We begin very optimistically with the story about the best mayor in Canada. She is 88 years old, she has been for 31 years in office and with 92 percent of the approval vote. It should not be surprising since she is convinced that taxes should be kept low. She is a mayor of Mississauga, the sixth biggest city in Canada, with a zero debt and 700 million dollars in the reserve.
You have to see her
The fall down of a new houses in July surprised even the biggest pessimist. Economist Mark Thoma supposes that it is an alarming signal for Federal Reserve. Dr James Kwak of Baseline Scenario presents the diagram of the house prices in the USA from the nineteenth century. It shows that prices were always flat. They began to raise in a second half of the twentieth century. However the houses on a coasts were the most expensive. The wealth generated by housing in those places, did more than assure the owners a comfortable retirement. At that time housing market was a key area of economy. Prof Shiller suggests this era ended. One can draw also such conclusion analyzing the diagram.

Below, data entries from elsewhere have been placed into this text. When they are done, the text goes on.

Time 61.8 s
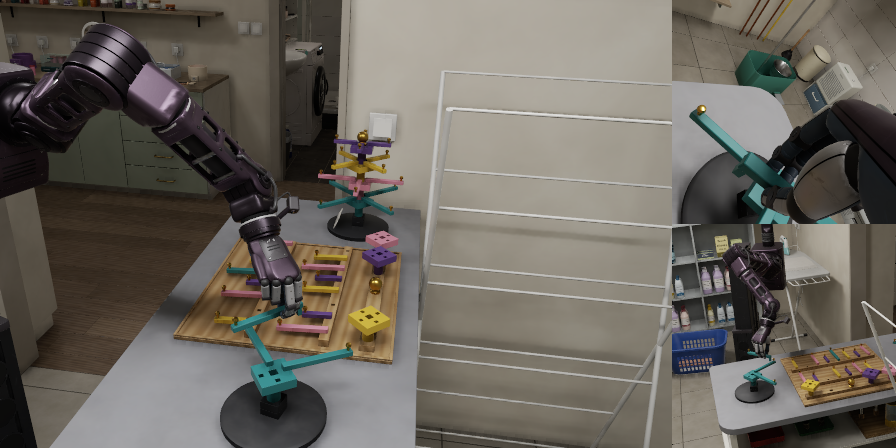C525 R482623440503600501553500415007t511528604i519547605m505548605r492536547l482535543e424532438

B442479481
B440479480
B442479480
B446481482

However Dr Kwak thinks that such an era never existed. Housing market never played key role in economy. Dr Kwak argues that there was an illusion of an era of housing appreciation, which produced mainly by leverage and price illusion in a second half of the twentieth century.
For every homeowner who made a killing because she got a fixed-rate mortgage in 1970, there was a new family that couldn’t afford a house in 1980 because interest rates were too high, or a savings and loan that failed because it was weighed down by those fixed-rate mortgages. That whole phenomenon was just a transfer of wealth within society.
The diagram prepared by Calculated Risk shows how tax credit inflated the house market.
Since new home sales are reported when contracts are signed, the 2nd spike for new home sales was in April and then sales collapsed in May. The 2nd spike for existing home sales was in May and June, and then existing home sales collapsed in July.
I expect that eventually this gap will be closed. However that will only happen after the huge overhang of existing inventory (especially distressed inventory) is significantly reduced.
Some economists argue that fall down in house prices can be a new trend of current recession. In their opinion the information about house sales in August will be as negative as it was in July.
However there is yet another new market trend – escape of small investors from the stock market. It should concern policymakers more than house prices argue economists like Roubini, Taylor and Schiff because it is a sign of deep distrust towards stock market. According to Investment Company Institute investors withdrew a staggering $33.12 billion from domestic stock market mutual funds in the first seven months of this year.
“At this stage in the economic cycle, $10 to $20 billion would normally be flowing into domestic equity funds” rather than the billions that are flowing out, said Brian K. Reid, chief economist of the investment institute. He added, “This is very unusual.”
Econbrowser argues that stocks should fall down about 17 percent more. However in the long run the stocks not the bonds will guarantee better returns.
One of the pessimists, economist and investor David Rosenberg argue that recession did not end. In his opinion according to the macroeconomic data the peak of the recession was in April, with both May and June down 0.4% in the worst back-to-back performance and back in the depths of despair in September-October 2008. Such was a trend of recession in 2009 and the beginning of this year. Unemployment and continuing claims have started to rise again. This is not what happens in V-shaped recoveries.